(Note: I also describe this machine in a YouTube video)
Although the IBM PC was introduced in 1981, its eventual impact on the world of serious microcomputing in the early 1980s wasn't obvious. It took one or two years before the business world was completely sold on 16-bit machines and PC-compatibility. In the meantime the CP/M operating system was a common choice for business-only disk-based machines.
Epson entered this market in 1983 with the QX-10. This was a slim, stylish model designed to provide all your business computing needs. Powered by a 4Mhz Z80 processor the machine was fast, and could provide a memory of 256k (bank-switched). Although monochrome, it had good graphics capability and also sported expansion slots for extra cards.

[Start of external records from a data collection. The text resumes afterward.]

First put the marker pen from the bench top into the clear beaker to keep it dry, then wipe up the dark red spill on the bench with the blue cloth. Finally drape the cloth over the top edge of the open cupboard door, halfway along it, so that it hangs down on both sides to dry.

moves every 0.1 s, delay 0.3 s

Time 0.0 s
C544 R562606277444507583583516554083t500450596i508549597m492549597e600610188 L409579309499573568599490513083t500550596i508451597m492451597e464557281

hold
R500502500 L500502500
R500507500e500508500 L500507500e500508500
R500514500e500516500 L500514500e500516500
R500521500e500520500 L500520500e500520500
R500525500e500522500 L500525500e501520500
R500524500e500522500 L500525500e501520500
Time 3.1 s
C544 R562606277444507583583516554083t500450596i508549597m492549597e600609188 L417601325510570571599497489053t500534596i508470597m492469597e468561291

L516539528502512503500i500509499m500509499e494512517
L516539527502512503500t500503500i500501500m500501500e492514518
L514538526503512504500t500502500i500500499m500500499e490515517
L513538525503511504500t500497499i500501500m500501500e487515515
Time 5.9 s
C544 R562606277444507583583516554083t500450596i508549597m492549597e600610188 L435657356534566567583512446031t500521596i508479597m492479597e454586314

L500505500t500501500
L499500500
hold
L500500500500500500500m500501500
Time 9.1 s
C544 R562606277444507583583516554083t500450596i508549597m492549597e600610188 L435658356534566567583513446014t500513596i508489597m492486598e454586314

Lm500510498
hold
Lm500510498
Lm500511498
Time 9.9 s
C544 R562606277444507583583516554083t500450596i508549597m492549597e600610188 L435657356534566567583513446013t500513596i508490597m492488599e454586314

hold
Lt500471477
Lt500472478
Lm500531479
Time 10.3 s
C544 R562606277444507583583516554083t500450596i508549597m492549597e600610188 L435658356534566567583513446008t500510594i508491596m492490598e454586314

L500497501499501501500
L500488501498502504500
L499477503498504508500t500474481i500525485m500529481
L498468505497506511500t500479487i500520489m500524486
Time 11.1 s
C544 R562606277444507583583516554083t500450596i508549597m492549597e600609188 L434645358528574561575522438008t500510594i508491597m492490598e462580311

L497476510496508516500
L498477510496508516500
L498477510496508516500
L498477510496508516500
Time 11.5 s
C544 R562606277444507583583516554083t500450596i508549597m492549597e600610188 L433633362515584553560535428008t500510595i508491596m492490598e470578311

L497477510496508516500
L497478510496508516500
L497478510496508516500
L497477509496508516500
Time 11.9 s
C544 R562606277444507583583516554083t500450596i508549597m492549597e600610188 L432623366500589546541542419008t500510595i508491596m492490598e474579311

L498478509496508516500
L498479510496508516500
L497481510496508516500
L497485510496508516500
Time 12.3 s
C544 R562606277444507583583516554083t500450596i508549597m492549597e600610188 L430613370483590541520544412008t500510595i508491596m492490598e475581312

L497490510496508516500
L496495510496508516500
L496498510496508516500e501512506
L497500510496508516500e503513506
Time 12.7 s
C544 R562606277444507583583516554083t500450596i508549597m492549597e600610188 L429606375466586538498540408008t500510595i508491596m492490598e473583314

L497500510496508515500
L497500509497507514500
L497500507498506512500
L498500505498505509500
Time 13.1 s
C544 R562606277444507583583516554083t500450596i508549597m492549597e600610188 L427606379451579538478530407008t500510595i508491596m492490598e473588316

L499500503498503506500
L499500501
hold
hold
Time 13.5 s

In the U.S.A. it was bundled with an integrated OS/Applications package called Valdocs but here in New Zealand (to my knowledge anyway) it simply came with good old CP/M.
Although the engineering and design was high quality, it was steamrollered in the marketplace by the move to 16-bit Intel 8088 PC-DOS/MS-DOS machines, which could all sing that sweet refrain “IBM-PC compatible”. The 8-bit CP/M (or Valdocs) QX-10 never took off.
This one’s in good condition externally, although a little yellowed in places. It will get the retr0Bright treatment at some stage. It goes well now but has had its share of issues. Along with those described under the link, at one point Drive A stopped working. The fault was traced to a small board within the drive. Diagnosis of the exact component on that board was difficult so my solution was to buy a second parts-only QX-10. This gave me the replacement board and the machine was soon up and running again. It's always good to have spare parts for these old computers.
I've got several manuals for it, and software from the Internet gave me working disks for CP/M+ and other applications.
I’ve always wanted one of these models. Although it is not a classic computer in the true sense of the word, I love the slim, flat design and the cool, crisp green-screen output. The slim form-factor also extends to the disk drives which are 2/3 of the height of standard ½ height 5.25 inch ones. To me it represents a class of computer which deserves at least a footnote in history; an example of the classy 8-bit CP/M business computers which came out of Japan during the early 1980s.
Want to know more about these micros? Google is your friend.